The clock on the wall ticked endlessly, the sound amplified by the stillness of the dorm room. It was well past midnight, and the world outside was quiet, yet neither of you could sleep. For you, nightmares lurked just behind your closed eyelids, ready to pull you back into the darkness. For Megumi, sleep had never come easy—his dreams were filled with fragments of regret and the weight of responsibility that no teenager should bear.
You didn’t know how it started. Maybe it was the soft knock on your door one restless night, or the way his voice barely broke above a whisper when he muttered, “I couldn’t sleep.” He didn’t have to say much more.
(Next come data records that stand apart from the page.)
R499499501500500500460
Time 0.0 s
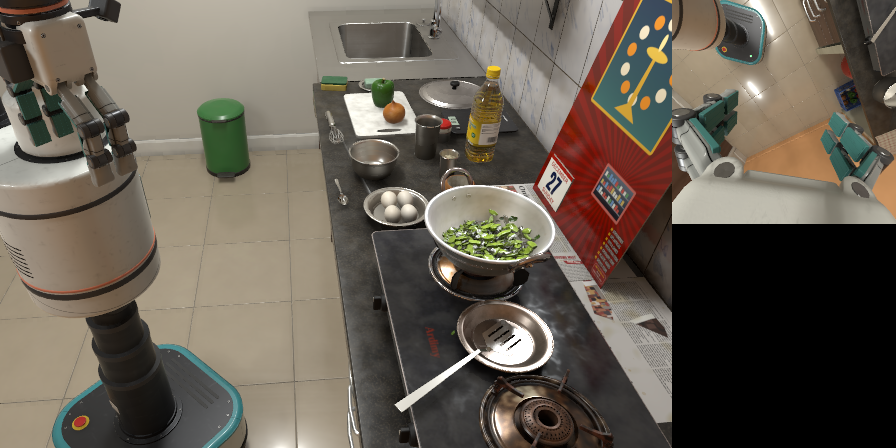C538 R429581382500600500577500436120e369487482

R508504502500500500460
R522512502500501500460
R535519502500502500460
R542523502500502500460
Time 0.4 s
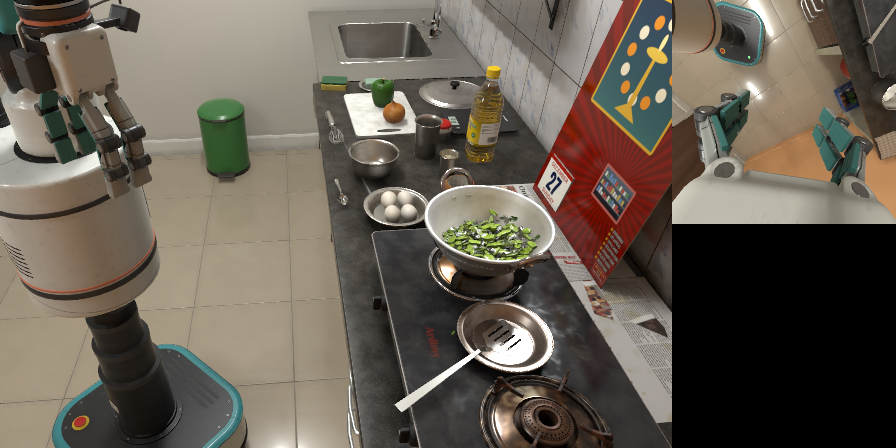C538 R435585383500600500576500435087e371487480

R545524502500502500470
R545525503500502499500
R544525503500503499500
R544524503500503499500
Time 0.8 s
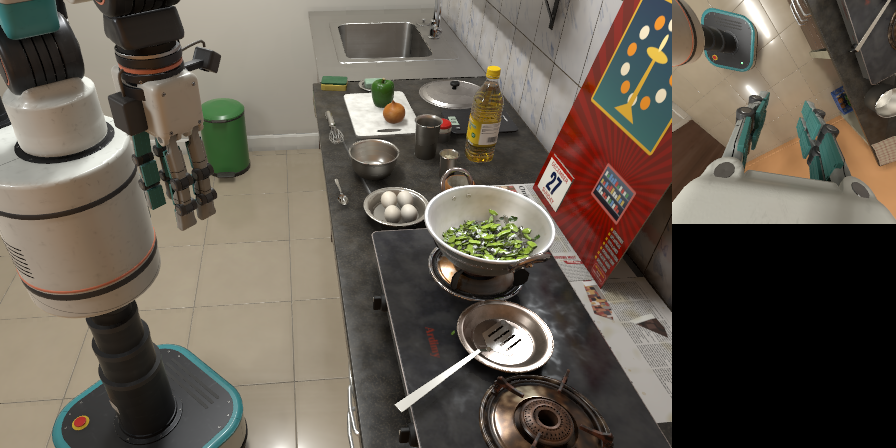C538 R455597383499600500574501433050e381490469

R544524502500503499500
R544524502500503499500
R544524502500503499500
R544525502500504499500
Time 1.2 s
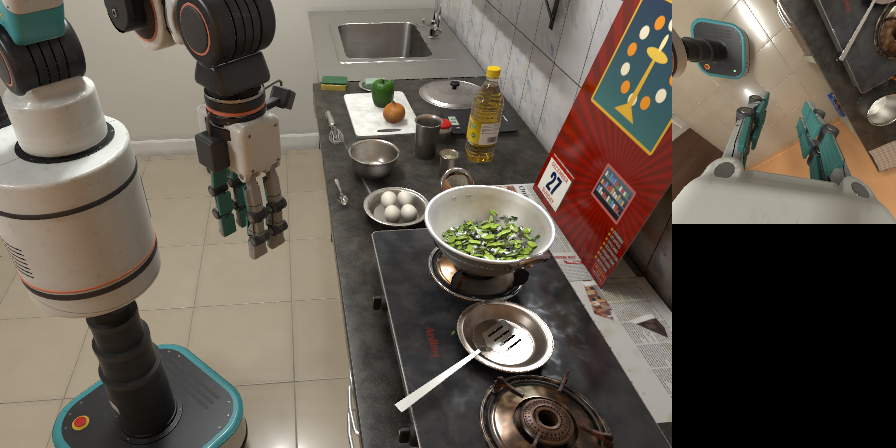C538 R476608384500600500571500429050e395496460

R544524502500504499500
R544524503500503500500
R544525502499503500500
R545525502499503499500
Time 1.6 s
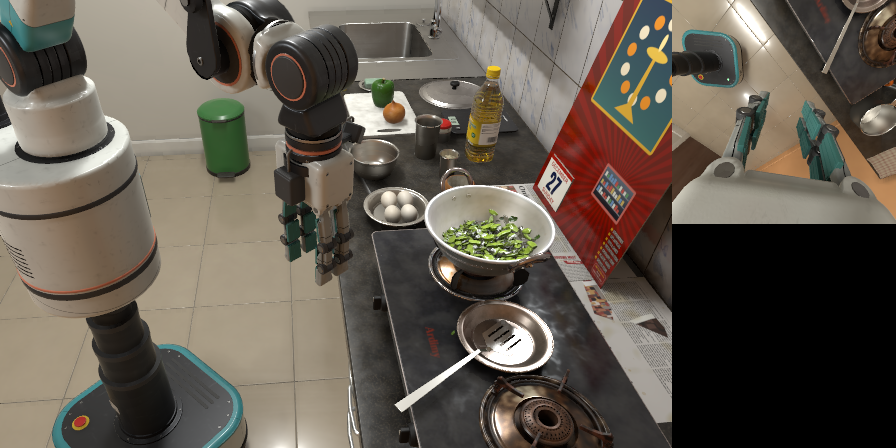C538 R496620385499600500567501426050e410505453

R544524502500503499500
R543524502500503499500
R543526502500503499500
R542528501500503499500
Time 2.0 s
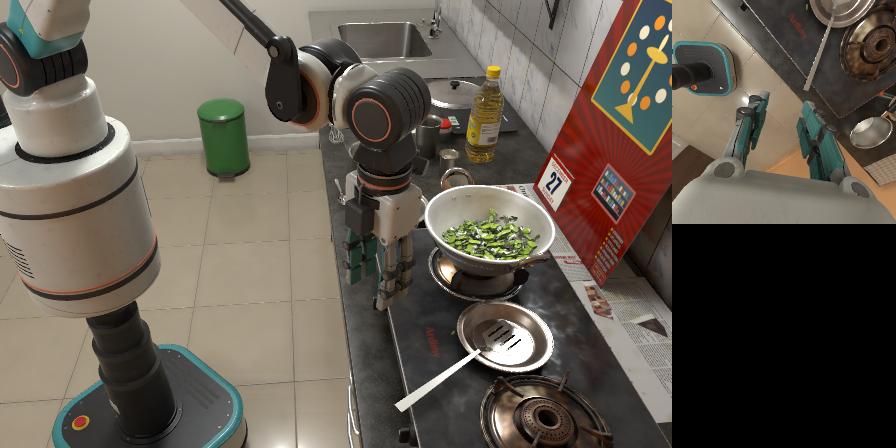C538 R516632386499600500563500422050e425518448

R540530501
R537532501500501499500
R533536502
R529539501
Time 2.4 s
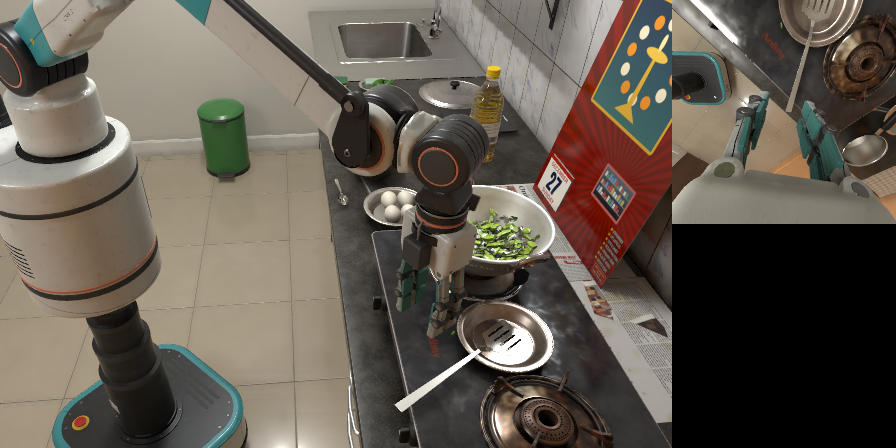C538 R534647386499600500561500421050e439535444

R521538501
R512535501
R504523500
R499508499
You understood—after all, your nights were haunted too.
Now, it had become a quiet ritual. The two of you would sit together on the small couch in your room, a shared silence heavy with unspoken understanding. Megumi had a way of shutting everyone out, and you had perfected the same. But here, in the dim glow of your desk lamp, there were no walls, no masks—just the quiet hum of companionship.
Sometimes, he would talk. Short, clipped sentences about memories he didn’t know how to forget or fears he couldn’t shake. Other times, he would listen as you stumbled over your words, trying to piece together your own tangled thoughts. But mostly, you sat in silence, the unspoken acknowledgment of shared pain filling the gaps where words failed.